At its core, the modern Web arose as a publishing platform, offering society a way to mass distribute information, but without any built-in mechanism for managing it all. The Web repackages words inside Web pages and provides the digital shipping to share those pages with the world.

Similarly, book publishers repackage words inside bindings and provide the shipping infrastructure to get those words to others.

Neither modality considers how to manage access and understanding of those words.

In the world of books, the institution of the library and the professional class of librarians emerged to assemble, catalog, index and help society navigate and leverage the intellectual and cultural riches of books. In the modern era these libraries and librarians were institutionalized as a state-supported public good, helping to both build community and assist those communities in navigating the complex informational world.

In contrast, the Web never developed the concept of the public good library or librarian. Those roles were taken over by commercial enterprises placing profit over all else. In particular, the role of the knowledgeable human librarian helping us better ourselves has been taken over by the faceless opaque algorithm nudging us towards self-destructive monetizable behaviors.

This raises the question of what the future Web might look like?

What technological and methodological infrastructure could help tomorrow’s leaders and society itself harness the digital world to engage in the thoughtful discourse and informed debate that defines democracy?

What technological changes might nudge us towards empowered and enlightened societies that bridge our differences rather than fomenting the demagoguery that deepens those divides?

How could we reorient the digital sphere towards creating the more informed societies that will strengthen and enrich our democracies into the 21st century?
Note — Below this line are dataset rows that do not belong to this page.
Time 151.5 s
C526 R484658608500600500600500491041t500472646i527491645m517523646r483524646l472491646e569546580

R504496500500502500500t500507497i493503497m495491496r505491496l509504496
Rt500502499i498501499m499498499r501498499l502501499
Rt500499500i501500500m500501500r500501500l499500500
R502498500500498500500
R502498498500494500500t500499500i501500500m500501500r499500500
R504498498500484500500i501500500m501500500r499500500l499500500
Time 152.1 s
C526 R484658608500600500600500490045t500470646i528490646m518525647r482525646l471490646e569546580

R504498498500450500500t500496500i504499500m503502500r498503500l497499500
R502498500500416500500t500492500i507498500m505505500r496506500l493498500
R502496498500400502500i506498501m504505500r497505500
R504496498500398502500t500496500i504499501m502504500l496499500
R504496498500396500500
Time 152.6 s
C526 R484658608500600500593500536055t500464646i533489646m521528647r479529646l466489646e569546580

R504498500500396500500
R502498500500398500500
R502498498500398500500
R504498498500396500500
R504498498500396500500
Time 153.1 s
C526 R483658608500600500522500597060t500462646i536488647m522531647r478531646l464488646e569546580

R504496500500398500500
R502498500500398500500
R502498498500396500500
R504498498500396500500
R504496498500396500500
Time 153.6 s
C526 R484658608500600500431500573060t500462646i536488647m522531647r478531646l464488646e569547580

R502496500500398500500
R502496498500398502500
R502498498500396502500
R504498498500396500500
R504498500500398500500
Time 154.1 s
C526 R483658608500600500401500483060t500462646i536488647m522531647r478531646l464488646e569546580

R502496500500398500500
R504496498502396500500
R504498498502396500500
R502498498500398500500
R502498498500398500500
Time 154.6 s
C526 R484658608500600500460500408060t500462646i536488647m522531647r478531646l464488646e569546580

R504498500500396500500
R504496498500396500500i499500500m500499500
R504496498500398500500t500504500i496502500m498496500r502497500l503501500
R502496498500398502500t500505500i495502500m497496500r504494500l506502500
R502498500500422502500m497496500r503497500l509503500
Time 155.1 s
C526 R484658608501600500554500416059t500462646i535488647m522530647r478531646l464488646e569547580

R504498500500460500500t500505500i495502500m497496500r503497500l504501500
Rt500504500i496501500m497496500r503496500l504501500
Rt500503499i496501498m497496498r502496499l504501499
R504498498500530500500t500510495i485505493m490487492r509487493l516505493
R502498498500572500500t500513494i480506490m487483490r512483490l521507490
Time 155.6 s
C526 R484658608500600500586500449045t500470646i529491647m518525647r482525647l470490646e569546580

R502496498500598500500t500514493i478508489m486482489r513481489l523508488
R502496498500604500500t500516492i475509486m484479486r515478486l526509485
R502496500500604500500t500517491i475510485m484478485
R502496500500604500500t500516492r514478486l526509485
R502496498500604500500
Putting this all together, there are no easy answers to these questions. Given the way in which the modern Web has evolved into for-profit walled gardens curated by algorithms designed to nudge us towards monetizable behaviors rather than enlightened discourse, it is unclear what might reset the Web towards something more akin to the civic-oriented library and the public good librarians that staff them.

In the end, perhaps the biggest lesson the Web has taught us is that publishing platforms are of little use without the curators to help us navigate them. It is not book-laden shelves or digital publishing platforms that drive or destroy democracy, it is those curators that help us navigate our informational riches that are who, in human form, underlie successful democracies and who in algorithmic form can drive us towards dictatorships. The only question is which will prevail as the Web passes its third decade.